64 MOM6 Forecasts
Description: Seasonal and decadal bottom temperature predictions for the Northeast US shelf.
Found in: State of the Ecosystem - Mid-Atlantic (2026), State of the Ecosystem - New England (2026), State of the Ecosystem - Indicator Catalog (2026)
Indicator category: Published methods; Extensive analysis, not yet published
Contributor(s): Andrew Ross
Data steward: Andrew Ross andrew.c.ross@noaa.gov
Point of contact: Andrew Ross andrew.c.ross@noaa.gov
Public availability statement: Source data are publicly available from the CEFI data portal.
64.1 Methods
64.1.1 Data sources
Forecast bottom temperature data are obtained from a high-resolution regional ocean model, MOM6-COBALT-NWA12, run at NOAA Geophysical Fluid Dynamics Laboratory (GFDL; Ross et al., 2023 (Ross et al. 2023)). This model is used to run forecasts with seasonal and decadal time horizons. Both types of forecasts are created by downscaling GFDL’s Seamless System for Prediction and EArth System Research (SPEAR; Delworth et al., 2020 [delworth_spear_2020]), a global model, with the higher resolution NWA12 regional model. 10 ensemble members are downscaled for each forecast. Raw model data is available for download at the Changing Ecosystems and Fisheries Initiative data portal.
64.1.2 Data analysis
Data processing began with monthly average (seasonal forecast) and annual average (decadal forecast) bottom temperature data from the MOM6-NWA12 numerical model. A suite of retrospective forecasts was used to calculate the lead-dependent climatology of the forecasts. These climatologies were subtracted from the forecasts to produce anomalies. Additional details of the model data processing steps are provided in Ross et al. 2024 (Ross et al. 2024) and Koul et al. 2024 (Koul et al. 2024), 2026 (Koul et al. 2026). Code to process the seasonal forecasts is available at https://github.com/NOAA-CEFI-Regional-Ocean-Modeling/seasonal-workflow.
64.1.3 Data processing
For the seasonal forecast, the bottom temperature anomalies were post-processed using extended logistic regression (Wilks 2009). The extended logistic regression model uses the ensemble mean forecast to predict the probability of exceeding a given quantile value. This model was fit for each grid point in the MOM6 output using the retrospective forecasts as predictors and the GLORYS reanalysis data (Jean-Michel et al. 2021) as truth. From the fitted regression model, the probability of being warmer than average was defined as the predicted probability of exceeding the 0.67 quantile threshold, the probability of being cooler than average was 1 minus the probability of exceeding the 0.33 quantile threshold, and the probability of being near average was 1 minus the previous two probabilities. At grid points where one of these probabilities exceeds 50%, the corresponding category was plotted on the map. Grid points where none of the three probabilities exceed 50% were marked as “uncertain”.

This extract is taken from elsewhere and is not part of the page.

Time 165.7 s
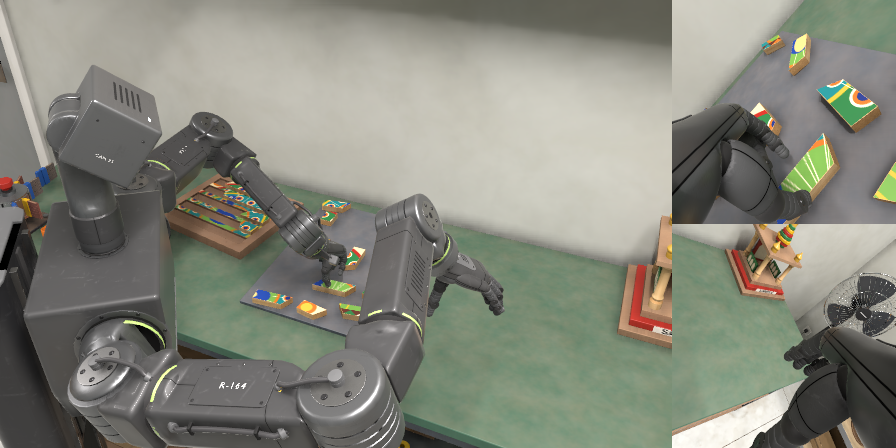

Predicted anomalies from the decadal forecasts were averaged over the entire Northeast U.S. Large Marine Ecosystem. Annual anomalies were plotted for the most recent forecast, initialized Jan 1, 2025. To provide a graphical depiction of past forecast skill, the 2022 retrospective forecast and 3 previous forecasts initialized at 9 year intervals were also plotted. The plot shows the ensemble mean forecast as a line and plus/minus one standard deviation of the ensemble members as a shaded region. The GLORYS reanalysis averaged over the same Northeast U.S. region is shown as a reference.